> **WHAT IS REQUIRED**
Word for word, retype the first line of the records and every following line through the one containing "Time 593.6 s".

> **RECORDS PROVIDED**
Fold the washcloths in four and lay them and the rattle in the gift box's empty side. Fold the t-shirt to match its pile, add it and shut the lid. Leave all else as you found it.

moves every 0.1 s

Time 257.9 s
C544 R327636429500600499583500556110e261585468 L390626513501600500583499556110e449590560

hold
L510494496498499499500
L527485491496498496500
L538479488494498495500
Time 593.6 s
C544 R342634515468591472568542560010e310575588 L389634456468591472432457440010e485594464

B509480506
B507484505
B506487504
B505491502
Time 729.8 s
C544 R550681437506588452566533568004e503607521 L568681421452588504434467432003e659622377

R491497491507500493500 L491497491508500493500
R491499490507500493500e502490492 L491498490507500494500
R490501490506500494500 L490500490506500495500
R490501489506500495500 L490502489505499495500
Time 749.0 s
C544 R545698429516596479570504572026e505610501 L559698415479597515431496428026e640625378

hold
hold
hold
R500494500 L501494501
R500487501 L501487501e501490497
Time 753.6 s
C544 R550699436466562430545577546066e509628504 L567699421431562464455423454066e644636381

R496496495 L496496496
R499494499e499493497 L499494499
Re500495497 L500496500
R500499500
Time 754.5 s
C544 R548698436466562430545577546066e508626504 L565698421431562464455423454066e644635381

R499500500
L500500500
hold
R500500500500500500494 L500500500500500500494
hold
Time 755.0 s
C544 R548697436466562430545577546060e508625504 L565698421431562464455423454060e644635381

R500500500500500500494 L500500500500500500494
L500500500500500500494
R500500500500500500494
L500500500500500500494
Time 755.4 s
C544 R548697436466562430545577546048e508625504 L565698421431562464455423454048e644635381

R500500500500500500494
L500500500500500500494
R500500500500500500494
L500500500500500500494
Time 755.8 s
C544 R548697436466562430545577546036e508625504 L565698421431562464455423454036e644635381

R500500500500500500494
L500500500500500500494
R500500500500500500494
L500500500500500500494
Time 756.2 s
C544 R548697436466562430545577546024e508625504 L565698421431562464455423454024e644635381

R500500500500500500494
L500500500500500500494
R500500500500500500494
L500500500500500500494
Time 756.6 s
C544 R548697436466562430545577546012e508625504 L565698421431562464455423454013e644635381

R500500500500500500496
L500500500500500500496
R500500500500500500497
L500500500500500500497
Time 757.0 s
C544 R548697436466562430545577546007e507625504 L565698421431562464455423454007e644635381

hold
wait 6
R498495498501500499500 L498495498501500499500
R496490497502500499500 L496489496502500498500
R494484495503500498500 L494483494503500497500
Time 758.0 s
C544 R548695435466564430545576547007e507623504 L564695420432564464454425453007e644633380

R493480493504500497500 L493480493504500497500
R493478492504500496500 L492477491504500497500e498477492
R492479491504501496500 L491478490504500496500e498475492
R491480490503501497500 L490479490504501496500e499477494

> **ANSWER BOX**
Fold the washcloths in four and lay them and the rattle in the gift box's empty side. Fold the t-shirt to match its pile, add it and shut the lid. Leave all else as you found it.

moves every 0.1 s

Time 257.9 s
C544 R327636429500600499583500556110e261585468 L390626513501600500583499556110e449590560

hold
L510494496498499499500
L527485491496498496500
L538479488494498495500
Time 593.6 s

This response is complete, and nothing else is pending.